We will refer to g as level mapping.

This leads to the following optimization problem.

Problem 2

((KHR) model). Given a temporal graph G, a time interval D, integers R, H, and K, find a node partition with R groups, a K-segmentation, a level mapping \({g}:{\left[ K\right] } \rightarrow {\left[ H\right] }\), and parameters \(\varLambda \) maximizing \({{\ell }\left( \mathcal {P}, \mathcal {T}, g, \varLambda \right) }\).

3 Fast Algorithm for Obtaining Good Model

In this section we will introduce an iterative, fast approach for obtaining a good model. The computational complexity of one iteration is \({{\mathcal {O}}\left( KHm + Rn + R^2H\right) }\), which is linear in both the nodes and edges.

3.1 Iterative Approach

Unfortunately, finding optimal solution for our problem is NP-hard.

Proposition 1

Problem 2 is NP-hard, even for \(H = K = 1\) and \(R = 2\).

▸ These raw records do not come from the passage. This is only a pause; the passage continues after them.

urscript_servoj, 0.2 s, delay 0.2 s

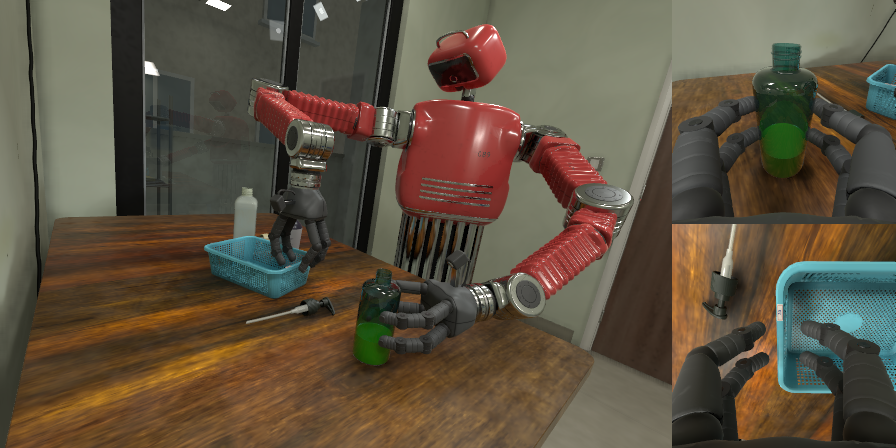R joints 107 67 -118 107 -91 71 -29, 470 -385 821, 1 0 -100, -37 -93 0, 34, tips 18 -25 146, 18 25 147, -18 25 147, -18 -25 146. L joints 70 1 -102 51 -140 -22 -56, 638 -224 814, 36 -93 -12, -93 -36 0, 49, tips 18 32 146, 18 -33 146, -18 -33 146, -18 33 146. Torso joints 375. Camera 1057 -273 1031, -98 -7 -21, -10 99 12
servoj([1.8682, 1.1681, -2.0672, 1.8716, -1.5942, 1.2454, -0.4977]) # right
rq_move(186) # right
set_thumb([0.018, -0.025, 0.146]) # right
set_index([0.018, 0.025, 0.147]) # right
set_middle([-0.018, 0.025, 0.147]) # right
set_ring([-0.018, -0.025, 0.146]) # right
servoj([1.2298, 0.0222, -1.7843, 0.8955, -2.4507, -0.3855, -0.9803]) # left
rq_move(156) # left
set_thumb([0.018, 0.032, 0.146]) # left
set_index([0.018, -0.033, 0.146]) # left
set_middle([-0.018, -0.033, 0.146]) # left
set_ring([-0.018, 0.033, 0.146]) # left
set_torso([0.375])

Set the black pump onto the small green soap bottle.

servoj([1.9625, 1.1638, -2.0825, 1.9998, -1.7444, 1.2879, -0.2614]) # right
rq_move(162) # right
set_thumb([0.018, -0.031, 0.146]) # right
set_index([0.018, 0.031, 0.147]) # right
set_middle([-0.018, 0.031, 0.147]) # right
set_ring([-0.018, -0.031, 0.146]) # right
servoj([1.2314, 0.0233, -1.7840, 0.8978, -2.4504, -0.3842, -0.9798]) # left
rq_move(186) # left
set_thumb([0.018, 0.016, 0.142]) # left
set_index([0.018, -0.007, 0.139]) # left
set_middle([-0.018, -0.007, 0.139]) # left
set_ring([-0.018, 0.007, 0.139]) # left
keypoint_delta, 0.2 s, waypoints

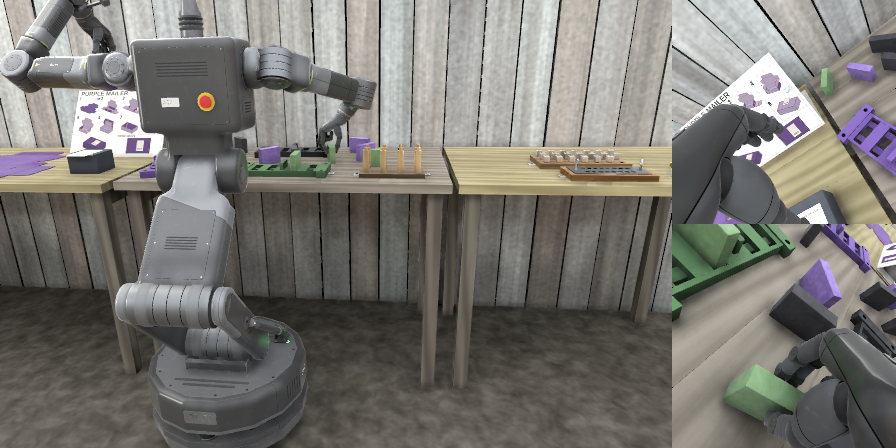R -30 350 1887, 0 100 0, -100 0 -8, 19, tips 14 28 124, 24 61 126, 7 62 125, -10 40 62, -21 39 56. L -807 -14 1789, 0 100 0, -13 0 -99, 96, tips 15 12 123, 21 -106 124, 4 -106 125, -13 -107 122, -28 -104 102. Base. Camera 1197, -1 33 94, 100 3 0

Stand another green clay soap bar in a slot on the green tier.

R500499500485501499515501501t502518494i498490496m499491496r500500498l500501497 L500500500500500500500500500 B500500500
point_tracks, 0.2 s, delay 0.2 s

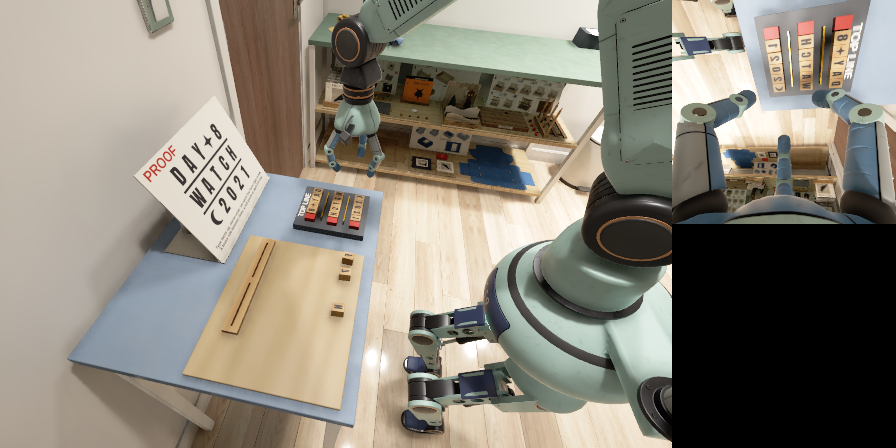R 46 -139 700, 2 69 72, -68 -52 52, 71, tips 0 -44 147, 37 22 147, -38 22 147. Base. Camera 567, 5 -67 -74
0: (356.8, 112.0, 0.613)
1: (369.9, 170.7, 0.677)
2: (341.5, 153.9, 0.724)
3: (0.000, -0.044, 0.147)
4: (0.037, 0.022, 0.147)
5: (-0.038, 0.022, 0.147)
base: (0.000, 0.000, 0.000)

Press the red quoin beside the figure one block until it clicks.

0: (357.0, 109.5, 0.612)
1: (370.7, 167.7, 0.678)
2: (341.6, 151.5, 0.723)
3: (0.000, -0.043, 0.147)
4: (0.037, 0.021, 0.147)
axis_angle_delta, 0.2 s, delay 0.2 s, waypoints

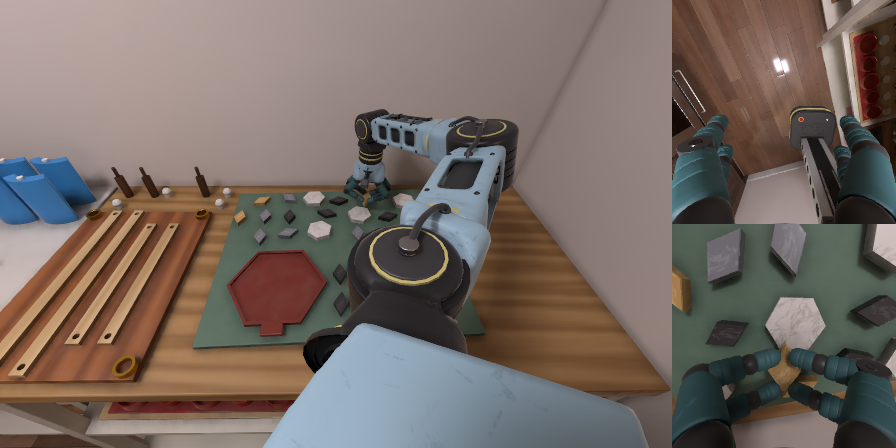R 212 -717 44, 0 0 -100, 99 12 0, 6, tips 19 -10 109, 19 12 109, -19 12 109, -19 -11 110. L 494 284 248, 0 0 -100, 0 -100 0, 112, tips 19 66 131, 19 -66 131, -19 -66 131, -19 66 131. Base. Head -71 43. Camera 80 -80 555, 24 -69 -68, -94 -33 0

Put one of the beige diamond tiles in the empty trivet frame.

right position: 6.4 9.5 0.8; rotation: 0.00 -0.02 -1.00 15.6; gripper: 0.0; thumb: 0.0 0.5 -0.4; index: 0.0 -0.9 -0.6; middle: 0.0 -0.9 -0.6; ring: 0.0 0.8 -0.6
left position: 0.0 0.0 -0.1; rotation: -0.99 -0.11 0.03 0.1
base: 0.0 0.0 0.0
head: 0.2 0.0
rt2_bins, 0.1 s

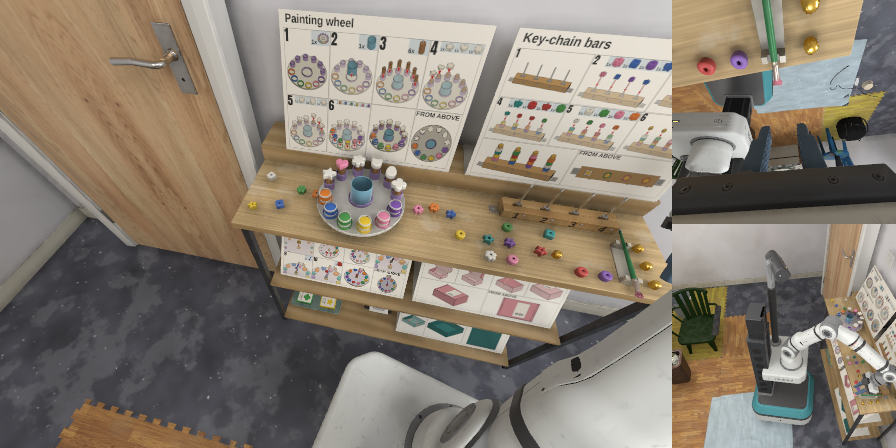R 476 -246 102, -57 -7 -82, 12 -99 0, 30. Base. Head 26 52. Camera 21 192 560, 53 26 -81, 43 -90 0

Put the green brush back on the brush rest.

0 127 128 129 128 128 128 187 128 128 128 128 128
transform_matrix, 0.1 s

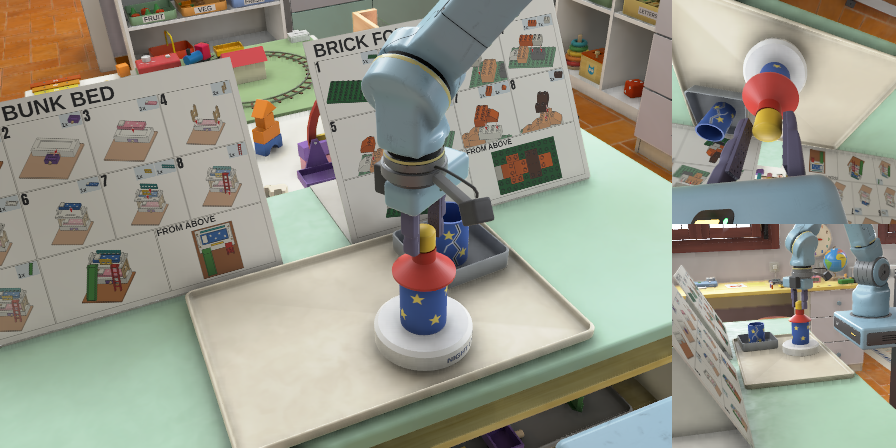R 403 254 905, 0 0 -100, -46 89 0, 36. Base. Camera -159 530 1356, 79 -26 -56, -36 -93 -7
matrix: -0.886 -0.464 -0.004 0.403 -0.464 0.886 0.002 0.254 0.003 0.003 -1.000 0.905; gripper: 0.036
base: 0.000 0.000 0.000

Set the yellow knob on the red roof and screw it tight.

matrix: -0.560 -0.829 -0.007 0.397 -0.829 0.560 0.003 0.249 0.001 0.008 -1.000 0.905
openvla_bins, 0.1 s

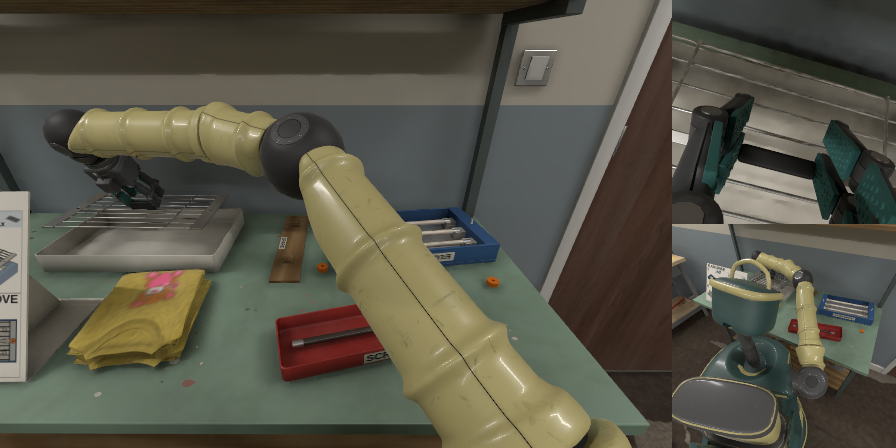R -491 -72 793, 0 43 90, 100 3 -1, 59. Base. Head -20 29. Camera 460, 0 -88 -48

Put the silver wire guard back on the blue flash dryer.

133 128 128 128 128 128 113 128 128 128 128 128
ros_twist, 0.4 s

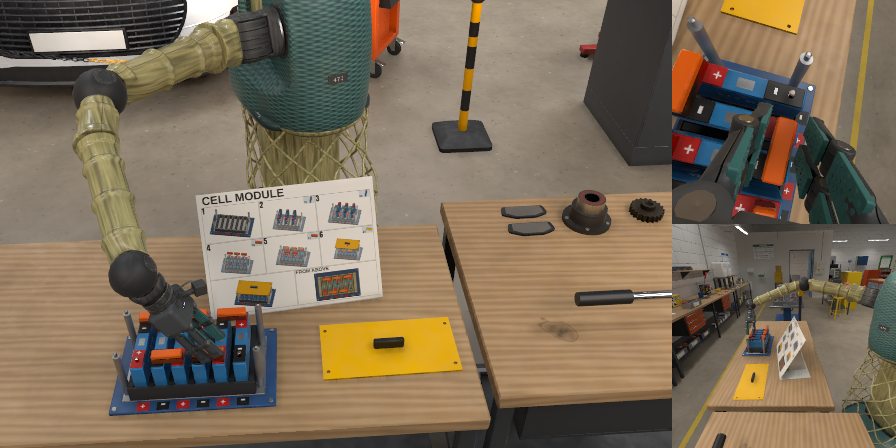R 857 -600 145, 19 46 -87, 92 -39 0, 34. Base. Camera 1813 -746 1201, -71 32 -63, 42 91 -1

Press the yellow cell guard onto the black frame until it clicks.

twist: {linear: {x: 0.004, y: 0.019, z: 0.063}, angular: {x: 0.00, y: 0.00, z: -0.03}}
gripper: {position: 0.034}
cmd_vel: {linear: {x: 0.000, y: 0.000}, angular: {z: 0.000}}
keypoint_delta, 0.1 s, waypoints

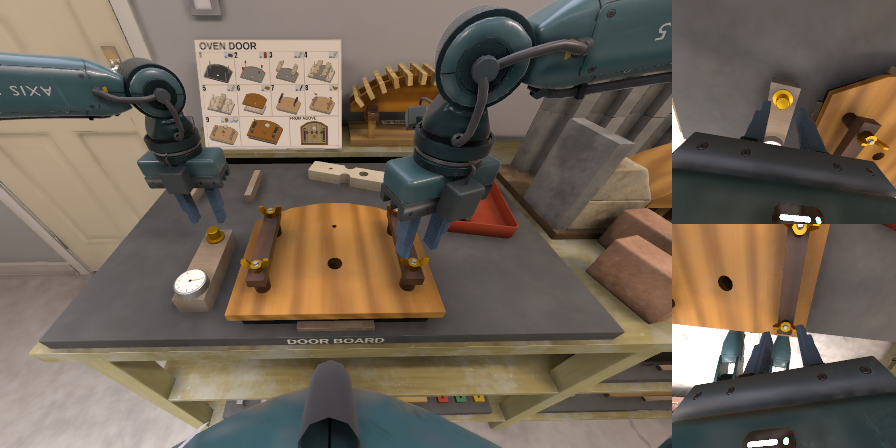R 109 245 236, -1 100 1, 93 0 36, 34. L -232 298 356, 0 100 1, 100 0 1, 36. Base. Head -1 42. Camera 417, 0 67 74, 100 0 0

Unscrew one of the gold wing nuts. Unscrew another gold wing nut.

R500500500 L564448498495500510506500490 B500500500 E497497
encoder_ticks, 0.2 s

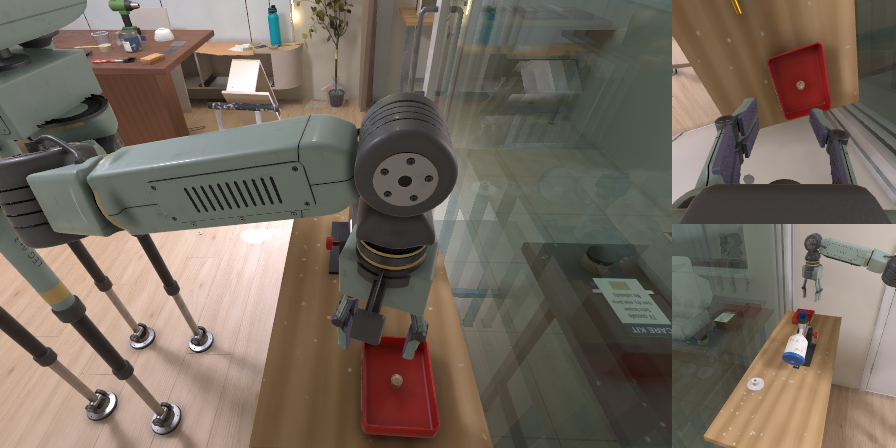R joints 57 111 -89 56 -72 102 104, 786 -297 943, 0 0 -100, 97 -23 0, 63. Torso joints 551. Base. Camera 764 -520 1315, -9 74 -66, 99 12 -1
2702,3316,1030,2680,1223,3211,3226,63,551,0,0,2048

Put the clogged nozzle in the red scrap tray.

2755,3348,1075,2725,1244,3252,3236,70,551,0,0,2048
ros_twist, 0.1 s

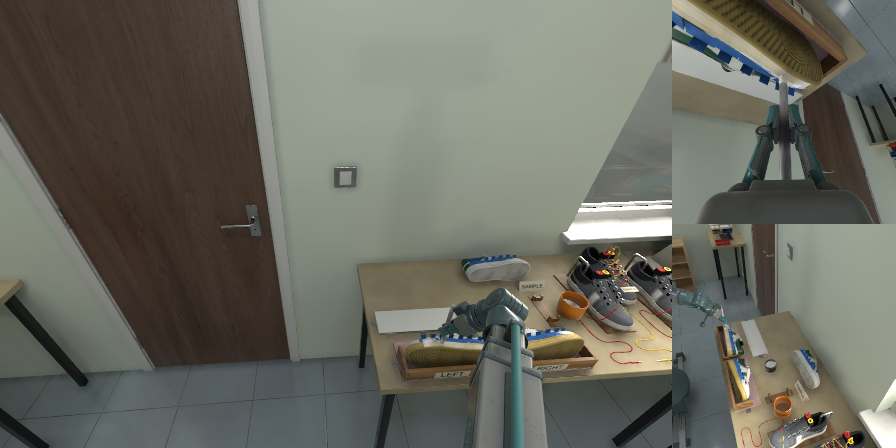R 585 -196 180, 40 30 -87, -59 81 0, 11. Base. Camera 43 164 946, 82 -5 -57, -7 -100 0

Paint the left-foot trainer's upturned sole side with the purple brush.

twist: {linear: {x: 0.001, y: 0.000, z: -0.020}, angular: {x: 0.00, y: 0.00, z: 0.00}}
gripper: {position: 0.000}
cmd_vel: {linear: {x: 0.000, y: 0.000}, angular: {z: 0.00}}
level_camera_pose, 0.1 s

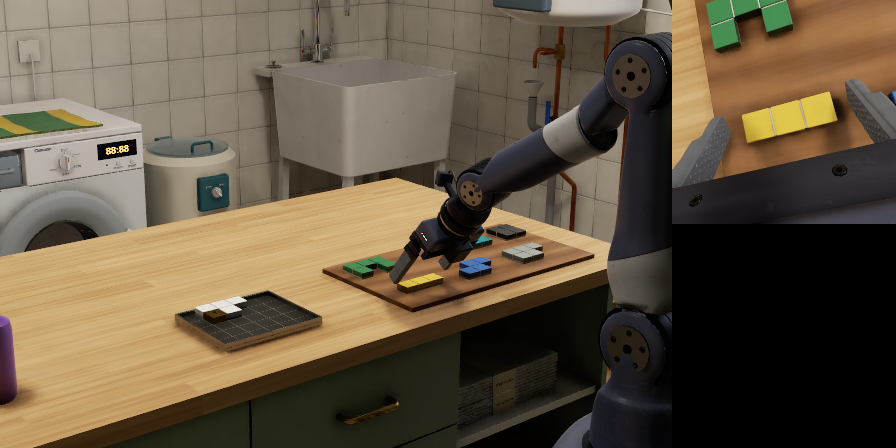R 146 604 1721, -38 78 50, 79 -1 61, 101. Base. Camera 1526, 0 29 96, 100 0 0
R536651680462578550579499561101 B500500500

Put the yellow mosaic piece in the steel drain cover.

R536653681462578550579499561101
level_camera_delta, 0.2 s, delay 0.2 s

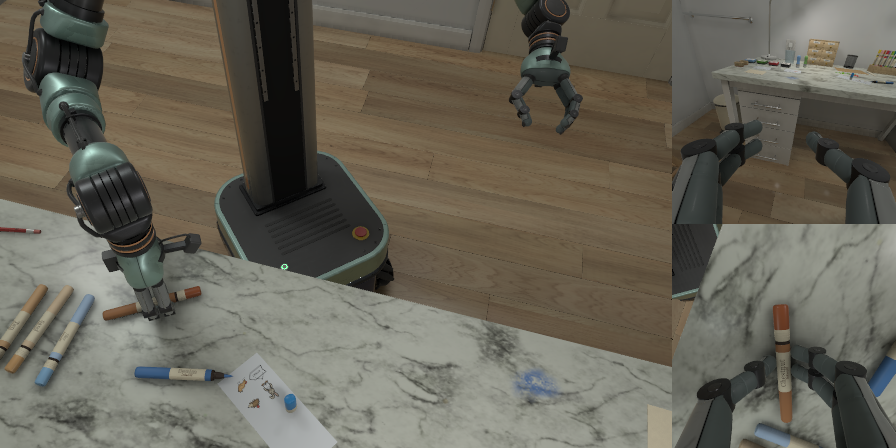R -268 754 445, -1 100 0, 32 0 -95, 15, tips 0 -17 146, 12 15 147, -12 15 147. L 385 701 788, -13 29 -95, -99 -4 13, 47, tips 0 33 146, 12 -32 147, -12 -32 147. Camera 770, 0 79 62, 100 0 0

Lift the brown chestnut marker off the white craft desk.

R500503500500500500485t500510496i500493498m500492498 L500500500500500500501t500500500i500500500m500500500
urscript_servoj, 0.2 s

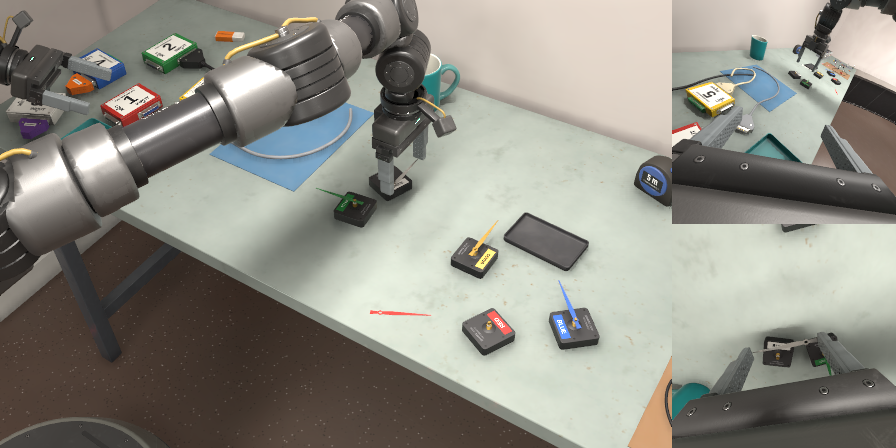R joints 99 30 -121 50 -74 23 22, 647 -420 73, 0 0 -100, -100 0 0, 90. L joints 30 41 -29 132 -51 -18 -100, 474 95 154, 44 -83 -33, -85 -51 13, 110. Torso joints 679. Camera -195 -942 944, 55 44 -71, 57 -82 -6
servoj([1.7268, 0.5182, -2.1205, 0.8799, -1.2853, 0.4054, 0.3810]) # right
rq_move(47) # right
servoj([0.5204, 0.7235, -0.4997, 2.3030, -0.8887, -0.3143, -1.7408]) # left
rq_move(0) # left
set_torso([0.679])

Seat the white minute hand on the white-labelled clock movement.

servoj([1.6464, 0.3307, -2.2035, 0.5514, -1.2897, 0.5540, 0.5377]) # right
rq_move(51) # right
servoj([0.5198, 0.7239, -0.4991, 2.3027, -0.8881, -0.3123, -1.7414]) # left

Consequently, we resort to a natural heuristic approach, where we optimize certain parameters while keeping the remaining parameters fixed.

figure a

We split the original problem into 3 subproblems as shown in Algorithm 1. First, we find good groups, then update \(\varLambda \), and then optimize segmentation, followed by yet another update of \(\varLambda \).

When initializing, we select groups \(\mathcal {P}\) and parameters \(\varLambda \) randomly, then proceed to find optimal segmentation, followed by optimizing \(\varLambda \).

Next we will explain each step in details.

3.2 Finding Groups

Our first step is to update groups \(\mathcal {P}\) while maintaining the remaining parameters fixed. Unfortunately, finding the optimal solution for this problem is NP-hard.

Proposition 2

Finding optimal partition \(\mathcal {P}\) for fixed \(\varLambda \), \(\mathcal {T}\) and g is NP-hard, even for \(H = K = 1\) and \(R = 2\).

Due to the previous proposition, we perform a simple greedy optimization where each node is individually reassigned to the optimal group while maintaining the remaining nodes fixed.

We should point out that there are more sophisticated approaches, for example based on SDP relaxations, see a survey by Abbe [1]. However, we resort to a simple greedy optimization due to its speed.

A naive implementation of computing the log-likelihood gain for a single node may require \(\varTheta (m)\) steps, which would lead in \(\varTheta (nm)\) time as we need to test every node. Luckily, we can speed-up the computation using the following straightforward proposition.

Proposition 3

Let \(\mathcal {P}\) be the partition of nodes, \(\varLambda \) set of parameters, and \(\mathcal {T}\) and g the segmentation and the level mapping. Let \(\mathcal {S}_h = \left\{ T_k \in \mathcal {T} \mid h = g(k)\right\} \) be the segments using the hth level.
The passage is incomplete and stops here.